Pasé ayer de nuevo un día en Ávila con mis hijos y con
mi nieta. Estas horas son para mí pura felicidad. Tampoco es demasiado lo que
se necesita para sentirse tranquilo y satisfecho. No siempre podrán repetirse
con tanta frecuencia las visitas porque la vida está hecha como está hecha, o
como la hemos hecho; pero mientras dure, a vivir contentos y felices.
Tengo muchas ventajas con mis hijos. La más importante
es la de que creo que son buenas personas, que tienen ese fondo llano y
directo, bondadoso y legal al que pueden acudir todos los que los rodean.

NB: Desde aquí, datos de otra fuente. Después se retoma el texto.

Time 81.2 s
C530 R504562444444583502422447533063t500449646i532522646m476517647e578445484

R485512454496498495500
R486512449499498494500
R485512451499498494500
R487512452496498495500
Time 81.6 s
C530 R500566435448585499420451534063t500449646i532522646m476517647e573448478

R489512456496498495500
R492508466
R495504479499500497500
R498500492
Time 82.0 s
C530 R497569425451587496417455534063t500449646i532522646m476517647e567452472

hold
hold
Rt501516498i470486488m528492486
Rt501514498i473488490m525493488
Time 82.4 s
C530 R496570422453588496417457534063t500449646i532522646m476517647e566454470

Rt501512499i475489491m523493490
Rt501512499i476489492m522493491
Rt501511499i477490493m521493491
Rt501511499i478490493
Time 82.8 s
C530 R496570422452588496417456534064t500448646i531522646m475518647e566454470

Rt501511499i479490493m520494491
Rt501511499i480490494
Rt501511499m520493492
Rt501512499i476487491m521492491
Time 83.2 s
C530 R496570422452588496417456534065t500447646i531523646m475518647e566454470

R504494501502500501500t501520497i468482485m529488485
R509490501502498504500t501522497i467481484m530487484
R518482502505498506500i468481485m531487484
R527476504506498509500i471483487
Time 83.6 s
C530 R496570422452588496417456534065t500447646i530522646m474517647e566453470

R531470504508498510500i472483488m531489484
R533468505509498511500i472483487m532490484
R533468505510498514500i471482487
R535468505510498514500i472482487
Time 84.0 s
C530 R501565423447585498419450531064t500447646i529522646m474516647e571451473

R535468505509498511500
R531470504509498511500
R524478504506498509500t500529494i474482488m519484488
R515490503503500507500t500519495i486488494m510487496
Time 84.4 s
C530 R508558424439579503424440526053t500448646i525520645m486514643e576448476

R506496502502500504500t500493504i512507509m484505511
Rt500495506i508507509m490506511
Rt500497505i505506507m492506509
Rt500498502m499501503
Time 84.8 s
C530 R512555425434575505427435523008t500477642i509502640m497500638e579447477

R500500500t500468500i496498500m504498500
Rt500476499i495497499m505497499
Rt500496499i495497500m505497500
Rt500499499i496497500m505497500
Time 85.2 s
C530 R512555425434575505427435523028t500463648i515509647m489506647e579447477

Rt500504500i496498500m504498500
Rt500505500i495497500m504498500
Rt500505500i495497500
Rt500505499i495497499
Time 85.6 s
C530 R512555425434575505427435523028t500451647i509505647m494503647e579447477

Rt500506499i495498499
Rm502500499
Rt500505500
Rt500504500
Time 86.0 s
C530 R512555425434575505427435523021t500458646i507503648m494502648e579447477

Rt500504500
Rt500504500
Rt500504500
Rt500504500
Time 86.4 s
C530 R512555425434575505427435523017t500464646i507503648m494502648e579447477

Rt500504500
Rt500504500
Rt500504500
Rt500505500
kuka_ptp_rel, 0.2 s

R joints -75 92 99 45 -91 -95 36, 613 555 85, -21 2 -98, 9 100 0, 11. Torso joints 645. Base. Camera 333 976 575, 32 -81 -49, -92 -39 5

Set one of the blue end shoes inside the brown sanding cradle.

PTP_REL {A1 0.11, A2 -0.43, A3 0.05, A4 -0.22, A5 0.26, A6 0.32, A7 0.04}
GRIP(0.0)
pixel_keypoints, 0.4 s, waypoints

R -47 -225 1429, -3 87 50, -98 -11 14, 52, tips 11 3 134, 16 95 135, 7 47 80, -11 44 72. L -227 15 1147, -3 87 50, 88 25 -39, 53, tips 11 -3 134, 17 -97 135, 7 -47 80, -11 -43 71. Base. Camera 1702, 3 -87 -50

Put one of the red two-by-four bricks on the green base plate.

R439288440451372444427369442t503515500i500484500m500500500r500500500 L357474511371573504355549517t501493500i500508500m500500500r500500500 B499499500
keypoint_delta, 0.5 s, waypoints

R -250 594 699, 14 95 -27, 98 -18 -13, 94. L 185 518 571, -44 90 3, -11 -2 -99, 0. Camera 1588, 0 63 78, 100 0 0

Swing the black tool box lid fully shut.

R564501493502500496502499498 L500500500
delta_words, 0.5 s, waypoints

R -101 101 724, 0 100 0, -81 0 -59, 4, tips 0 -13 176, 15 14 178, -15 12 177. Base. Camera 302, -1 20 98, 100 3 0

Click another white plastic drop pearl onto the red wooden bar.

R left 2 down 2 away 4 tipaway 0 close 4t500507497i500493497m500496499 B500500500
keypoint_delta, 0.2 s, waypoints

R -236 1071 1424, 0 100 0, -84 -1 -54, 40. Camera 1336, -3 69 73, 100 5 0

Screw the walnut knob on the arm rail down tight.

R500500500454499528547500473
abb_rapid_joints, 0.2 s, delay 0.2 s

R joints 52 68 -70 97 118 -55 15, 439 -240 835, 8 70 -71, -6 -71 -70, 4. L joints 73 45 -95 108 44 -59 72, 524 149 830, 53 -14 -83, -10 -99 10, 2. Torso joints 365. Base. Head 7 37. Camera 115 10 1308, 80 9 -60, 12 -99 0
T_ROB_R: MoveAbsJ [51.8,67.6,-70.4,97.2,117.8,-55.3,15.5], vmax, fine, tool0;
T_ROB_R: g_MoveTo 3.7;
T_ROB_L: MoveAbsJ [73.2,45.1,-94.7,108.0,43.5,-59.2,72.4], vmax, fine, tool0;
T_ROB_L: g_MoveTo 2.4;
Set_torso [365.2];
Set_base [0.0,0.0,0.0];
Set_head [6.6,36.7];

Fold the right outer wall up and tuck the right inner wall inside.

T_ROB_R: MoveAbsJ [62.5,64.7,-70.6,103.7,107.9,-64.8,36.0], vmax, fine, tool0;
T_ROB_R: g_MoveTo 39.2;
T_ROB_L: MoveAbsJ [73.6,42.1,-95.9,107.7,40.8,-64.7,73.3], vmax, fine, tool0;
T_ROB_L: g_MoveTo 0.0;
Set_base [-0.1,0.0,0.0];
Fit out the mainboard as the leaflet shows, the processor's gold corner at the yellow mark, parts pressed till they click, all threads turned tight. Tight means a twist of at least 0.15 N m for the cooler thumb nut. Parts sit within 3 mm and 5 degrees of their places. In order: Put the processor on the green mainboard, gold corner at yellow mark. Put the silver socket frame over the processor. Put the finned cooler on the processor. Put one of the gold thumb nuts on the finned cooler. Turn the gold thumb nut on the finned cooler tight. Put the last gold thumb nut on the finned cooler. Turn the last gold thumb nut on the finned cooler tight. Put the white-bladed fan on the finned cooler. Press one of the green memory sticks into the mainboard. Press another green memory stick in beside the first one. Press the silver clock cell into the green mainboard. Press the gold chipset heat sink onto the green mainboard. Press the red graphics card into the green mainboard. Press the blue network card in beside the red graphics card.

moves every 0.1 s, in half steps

Supongo que por eso tienen tantos amigos y se les ve contentos en cualquier
sitio y reclamados por todas partes.
Estuvimos por la tarde un rato departiendo unos
minutos con una pareja amiga suya. La chica es una joven fiscal, de esas que
terminará su carrera en cualquier audiencia, en el supremo o yo qué sé. No
salió a la mesa el asunto de la justicia: son vacaciones y no era el contexto.
Nosotros tampoco teníamos tiempo para casi nada pues nos teníamos que volver.
Pero sí me dio tiempo para fijar en mi memoria la imagen de la mesa y la idea
de la justicia, y ese recuerdo me vuelve esta mañana a la cabeza.
Hay trabajos y trabajos, profesiones y vocaciones,
actividades y compromisos. Todo contribuye a apuntalar esta sociedad en la que
seguimos estando y todos aportarán su grano para que el edificio no se derrumbe
cada día. El entusiasmo de cada persona, la creencia en lo que hace y su
honradez hacen que cada oficio sea diferente según quien lo practica. Pero no
estoy seguro de que todos animen de la misma manera.
Cada día me siento más satisfecho cuando considero la
profesión que he tenido. Creo que siempre he sentido que era esencial porque
ayudaba a las personas a desarrollar su pensamiento y, en definitiva, a hacerse
seres críticos y pensantes. Esa convicción me parece que me ha ayudado a
dedicarle un poco más de entusiasmo y a sentirme más a gusto en el trabajo. Supongo
que algo se tiene que haber notado en el resultado.
Pero pensaba y pienso en el oficio de fiscal, en el día
a día de esa mujer con la que estaba sentada alrededor de una mesa ayer mismo. Fiscal,
acusador, defensor de los derechos públicos. Suena bien para empezar. No está
mal que la comunidad tenga personas encargadas para su defensa frente a
aquellos que se toman la justicia por su mano. Vale. Bien hasta ahí. Lo demás
no me entusiasma tanto. Siempre acusando, siempre en un plano negativo, siempre
en persecución de males, siempre con la vista puesta en la condena, siempre
frente a algo.
Sigo pensando -también lo hacen muchos penalistas
sesudos, y esto es más importante- de qué nos sirve el castigo cuando el mal ya
está hecho. No sé cuánto hay de venganza y cuánto de reparación del mal. No sé
qué castigo mayor puede haber para el culpable que el de llevar en su
conciencia el mal para el resto de sus días. No sé si los esfuerzos para
recuperar al reo son los mismos que para condenarlo. No sé…
El personal judicial actúa según lo que marcan los
preceptos elaborados por el poder legislativo, pero la vida no cabe en los
preceptos, pues es mucho más rica y variada; estos textos son muy flexibles y
la personalidad, la formación, las creencias y el sentido de justicia social
que tengan los tribunales influyen de manera decisiva en el veredicto.
Me gustaría que las actividades de esta joven fiscal -y
las de todos los otros- se orientaran en el de la justicia social, en la de
prestar al menos tantos esfuerzos cuando el acusado es un poderoso como cuando
lo sea un débil, en el de considerar que lo que sirve es la recuperación y no
la venganza, en el de ayudar a que la libertad sea siempre considerada, frente
a su falta, como uno de los bienes mayores de los que puede gozar el ser humano…,
y en el de sentirse simplemente un servidor más que, con otros muchos,
empuja para conseguir una vida y una
sociedad un poco más sana y llevadera.
Sus intenciones no parecían malas. Veremos los
resultados, Los suyos y los de la justicia en general.